15. The method of claim 14, wherein said interconnecting comprises
forming a conductive via through said top redistribution layer.
16. The method of claim 14, wherein said interconnecting comprises
forming a conductive via through said bottom redistribution
layer.
17. The method of claim 14, wherein said interconnecting is through
an insulation arrangement.
18. The method of claim 14, further comprising forming a package
terminal for connection to said top die and said bottom die prior
to said singulating.
19. The method of claim 14, wherein said stacking comprises
adhering said top reconstituted wafer to said bottom reconstituted
wafer using a passivation layer.
20. The method of claim 19, wherein said passivation layer is a
bottom redistribution layer passivation.
Description
CROSS-REFERENCE TO RELATED APPLICATIONS
[0001] This application is a continuation of U.S. patent
application Ser. No. 14/175,985, filed on Feb. 7, 2014, entitled
"Stacked Packaging Using Reconstituted Wafers," which is a
continuation of U.S. patent application Ser. No. 13/325,951, filed
on Dec. 14, 2011, entitled "Stacked Packaging Using Reconstituted
Wafers," the disclosures of which are hereby incorporated by
reference in their entireties.
BACKGROUND
[0002] Packaging for dies that include, for example, at least one
integrated circuit (IC), is continually trending towards reduced
package size with increased package density. For example,
electronic devices that include these packages, such as cell
phones, hands-free headsets, camcorders, cameras, and personal
computers, continue to he made smaller. At the same time, these
electronic devices increasingly demand higher levels of
functionality. However, incorporating higher levels of
functionality into these electronic devices tends to increase
package size and reduce package density. For example, incorporating
higher levels of functionality typically requires additional
circuitry and/or dies. The additional circuitry and/or dies can
complicate packaging. As one example, among other considerations,
the additional circuitry and/or dies may require accommodation of
additional input/output (I/O) pads.
[0003] Complications to packaging may be of particular concern in
electronic devices, such as portable devices, where component space
and layout options for packages are limited. For example, a cell
phone may have a form factor that constrains component space in a
particular dimension. One approach to coping with limited component
space and layout options would be to stack packaged dies to reduce
their combined footprint. For example, each of the packaged dies
may be housed in a respective package. Then, using package level
processes, the respective packages could be stacked on one another
and interconnected.
SUMMARY
[0004] The present disclosure is directed to stacked packaging
using reconstituted wafers, substantially as shown in and/or
described in connection with at least one of the figures, and as
set forth more completely in the claims.
BRIEF DESCRIPTION OF THE DRAWINGS
[0005] FIG. 1 presents an exemplary flowchart illustrating a method
for manufacturing a stacked package, according to an implementation
of the present disclosure.
[0006] FIG. 2A presents an exemplary perspective view of a
reconstituted wafer stack, according to an implementation of the
present disclosure.
[0007] FIG. 2B presents an exemplary cross-sectional view of a
portion of a reconstituted wafer stack, according to an
implementation of the present disclosure.

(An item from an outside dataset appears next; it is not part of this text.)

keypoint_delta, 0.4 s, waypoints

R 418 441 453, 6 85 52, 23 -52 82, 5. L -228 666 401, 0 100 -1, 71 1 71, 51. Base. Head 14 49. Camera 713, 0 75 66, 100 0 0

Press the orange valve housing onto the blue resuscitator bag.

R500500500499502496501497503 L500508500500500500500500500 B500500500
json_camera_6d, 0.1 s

[0008] FIG. 2C presents an exemplary cross-sectional view of a
portion of a reconstituted wafer stack, according to an
implementation of the present disclosure.

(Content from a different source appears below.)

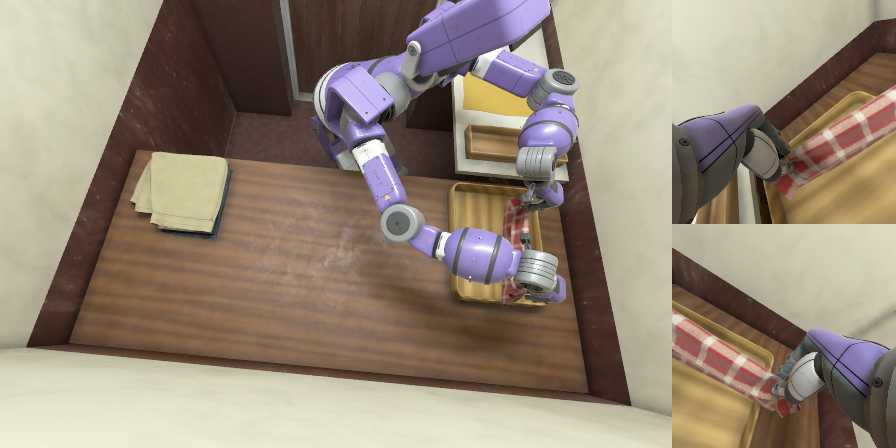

[0009] FIG. 2D presents an exemplary cross-sectional view of a
stacked package, according to an implementation of the present
disclosure.
[0010] FIG. 3 presents an exemplary cross-sectional view of a
stacked package, according to an implementation of the present
disclosure.
DETAILED DESCRIPTION
[0011] The following description contains specific information
pertaining to implementations in the present disclosure. One
skilled in the art will recognize that the present disclosure may
be implemented in a manner different from that specifically
discussed herein. The drawings in the present application and their
accompanying detailed description are directed to merely exemplary
implementations. Unless noted otherwise, like or corresponding
elements among the figures may be indicated by like or
corresponding reference numerals. Moreover, the drawings and
illustrations in the present application are generally not to
scale, and are not intended to correspond to actual relative
dimensions.
[0012] FIG. 1 presents exemplary flowchart 100 illustrating a
method for manufacturing a stacked package. The approach and
technique indicated by flowchart 100 are sufficient to describe at
least one implementation of the present disclosure, however, other
implementations of the disclosure may utilize approaches and
techniques different from those shown in flowchart 100.

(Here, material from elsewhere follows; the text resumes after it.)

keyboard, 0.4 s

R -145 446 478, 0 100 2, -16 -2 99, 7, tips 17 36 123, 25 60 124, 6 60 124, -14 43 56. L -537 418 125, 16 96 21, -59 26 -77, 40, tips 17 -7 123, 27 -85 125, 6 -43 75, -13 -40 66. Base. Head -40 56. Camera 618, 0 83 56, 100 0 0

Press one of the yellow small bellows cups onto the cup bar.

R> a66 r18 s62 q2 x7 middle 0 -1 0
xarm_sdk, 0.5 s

Furthermore, while flowchart 100 is described with respect to FIGS.
2A, 2B, 2C, & 2D the disclosed inventive concepts are not
intended to be limited by specific features shown in FIGS. 2A, 2B,
2C, & 2D.
[0013] Referring now to flowchart 100 of FIG. 1 and FIGS. 2A and
2B, flowchart 100 includes stacking a top reconstituted wafer
having a top die over a bottom reconstituted wafer having a bottom
die to form a reconstituted wafer stack (action 170 in flowchart
100). FIGS. 2A and 2B show portions of reconstituted wafer stack
280 after action 170, in accordance with implementations of the
present disclosure.
[0014] FIG. 2A presents a perspective view of reconstituted wafer
stack 280, according to an implementation of the present
disclosure. Reconstituted wafer stack 280 includes top
reconstituted wafer 202 and bottom reconstituted wafer 204. As
shown in FIG. 2A, top reconstituted wafer 202 includes stacked
package region 218 which is designated for formation of a stacked
package, such as stacked package 284 in FIG. 2D. In FIG. 2A,
stacked package region 218 is rectangular and extends completely
through reconstituted wafer stack 280. FIG. 2B presents a
cross-sectional view of a portion of reconstituted. wafer stack 280
along cross-section 220.
[0015] As shown in FIG. 2A, top reconstituted wafer 202 includes
top dies 214, of which top dies 206, 208, 210, and 212 are
individually labeled, and top molding compound 216 (or more
generally "top passivation 216"). FIG. 2A shows top dies 214 being
arranged in a grid-like pattern, with each being flanked by top
molding compound 216, As shown in FIG. 2A, top molding compound 216
forms a border around and flanks each of top dies 214.
[0016] In one implementation, top dies 214 have been singulated
from a same wafer, such as a silicon wafer. In other
implementations, at least one of top dies 214 has been singulated
from a different wafer than at least another of top dies 214.
Furthermore, any or all of top dies 214 can be of substantially
identical dimensions with respect to one another (e.g., width,
length, thickness), or any dimension can be different. Any of top
dies 214 can include an integrated circuit (IC) and/or other
electrical components, such as, for example, passive components. In
one implementation, each of top dies 214 includes an IC.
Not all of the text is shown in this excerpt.